Firstly - Happy birthday!
If I am counting right, yesterday was supposed to be the 52nd. I remember the last time you had a birthday -- you were thirty-eight and you had caterers and big vases with flowers, etc. It was awesome. It was like you knew it was going to be the Last of the Titans.
Fast forward to fourteen years later, here we are. It wasn't a heavy day at work -- man, you should have seen me in November, that was ridiculous, and anything that isn't more ridiculous than that should certainly be "not heavy" in my book -- it's just one of those days.
The death news I've been receiving from friends all bring me back to you. (Two friends lost their moms to cancer just this month; how cruel is that, really? Still cruel after all these years. Dear people who are looking for the cure -- hurry.) What do you say in moments like that, really? That it gets better? (Not really -- you just get used to things, they're more right, I'm just more hopeful.) That we carry you with us eventually, that we'll never not have you since, you know, moms and daughters are inseparable? Partly true.
I have been carrying you in me all this time (all twelve years of you), but last night, faced with an incredibly adult problem, I was looking for someone to talk to, someone who'd possibly understand and tell me something like, You know, I had a similar problem once... and I couldn't find anyone and that's usually when I go back to you; calling you out from that portion of my brain is like peering into a darkened room with a soft, Mom? You there?, the mixed scent of your makeup and perfume giving you away.
(Hah remember that time I went to you about a girl? Priceless, wasn't that.)

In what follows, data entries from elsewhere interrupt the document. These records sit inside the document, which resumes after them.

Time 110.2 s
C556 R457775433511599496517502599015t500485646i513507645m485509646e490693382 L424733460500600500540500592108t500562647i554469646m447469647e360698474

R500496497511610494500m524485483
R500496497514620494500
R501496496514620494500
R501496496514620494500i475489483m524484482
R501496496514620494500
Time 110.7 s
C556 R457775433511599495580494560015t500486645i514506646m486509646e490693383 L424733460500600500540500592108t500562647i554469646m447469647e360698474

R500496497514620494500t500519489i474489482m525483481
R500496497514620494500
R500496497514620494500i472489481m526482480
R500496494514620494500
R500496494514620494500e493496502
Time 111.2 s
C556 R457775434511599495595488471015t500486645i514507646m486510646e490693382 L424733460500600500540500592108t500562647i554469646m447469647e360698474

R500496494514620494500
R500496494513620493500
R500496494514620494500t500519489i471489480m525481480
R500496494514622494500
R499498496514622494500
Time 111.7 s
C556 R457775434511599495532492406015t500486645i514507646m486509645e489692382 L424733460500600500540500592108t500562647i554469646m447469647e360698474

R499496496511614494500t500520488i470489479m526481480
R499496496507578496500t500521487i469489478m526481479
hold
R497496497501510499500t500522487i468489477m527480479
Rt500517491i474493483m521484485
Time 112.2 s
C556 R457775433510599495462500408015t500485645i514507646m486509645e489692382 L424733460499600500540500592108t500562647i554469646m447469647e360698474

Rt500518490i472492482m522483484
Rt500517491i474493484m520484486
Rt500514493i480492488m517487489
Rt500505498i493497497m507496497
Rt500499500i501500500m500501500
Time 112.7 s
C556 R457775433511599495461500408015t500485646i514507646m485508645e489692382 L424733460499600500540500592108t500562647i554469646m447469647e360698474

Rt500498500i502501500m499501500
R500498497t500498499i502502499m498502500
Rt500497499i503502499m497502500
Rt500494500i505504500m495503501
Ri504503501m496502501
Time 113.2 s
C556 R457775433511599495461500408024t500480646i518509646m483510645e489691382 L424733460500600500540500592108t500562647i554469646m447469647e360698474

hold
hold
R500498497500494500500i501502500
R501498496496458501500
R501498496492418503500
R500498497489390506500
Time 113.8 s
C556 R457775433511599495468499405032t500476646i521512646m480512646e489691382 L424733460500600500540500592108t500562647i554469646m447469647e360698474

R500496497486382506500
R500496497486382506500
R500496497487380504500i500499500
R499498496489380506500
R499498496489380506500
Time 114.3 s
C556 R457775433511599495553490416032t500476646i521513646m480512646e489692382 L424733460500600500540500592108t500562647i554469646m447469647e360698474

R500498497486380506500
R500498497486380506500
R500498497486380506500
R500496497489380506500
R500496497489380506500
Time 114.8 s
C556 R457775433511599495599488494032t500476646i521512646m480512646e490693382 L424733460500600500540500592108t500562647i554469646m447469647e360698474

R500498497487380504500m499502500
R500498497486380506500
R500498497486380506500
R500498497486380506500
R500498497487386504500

But last night -- I don't know if I just wasn't listening closely enough, or if I was just distracted by my ridiculous television shows. I don't know if it's time to admit that we just weren't together long enough for you to have input in these kinds of problems. I mean, we never really talked shop about your work; we never got to that part where you tell me about being a good person post-graduation.
(Apart from punctuality -- your last words were: Pumasok ka na, para di ka ma-late. I had gone back to say a brief goodbye that morning before going to school. It was already past six. You were nursing a fever. That was the last time I saw you. The next thing I knew you're already in the hospital. And the next thing I knew after that. Well. That's it. That's all.)
(Mom, how do you do these things? People are really, really baffling and sometimes, it makes me sad. It makes me crazy, the things I can't talk about.)
I can almost hear you say: Oh remember when you were younger and your problems were younger and all that made you happy were those little victories in those quiz bees -- remember those?
Oh yeah, of course. And in equal measure, all the small losses meant the end of the world. I cried a lot, didn't I? Because I lost a lot.
And I'd be in the audience taking notes. So later you'd know what you got wrong.
This still makes me laugh, sometimes, all those notes she'd written behind all those invitations -- she used to copy every single question, and take note of every single question I got wrong -- mostly misspelled words, since that was usually my thing. Afterwards, I'd look at her list and think, OF COURSE THAT WORD IS SPELLED THAT WAY.
(Mom I hope you're still taking notes. I'm too close and I keep missing all the important details.)
You got to write it all down. Last year I probably remember more, and next year, I will probably remember less. How much of the you in my head is purely true, how much of it have I made up as I went along for survival's sake, how much of it is really me after all, just getting older?
I wish I knew, I wish I knew, I wish I knew.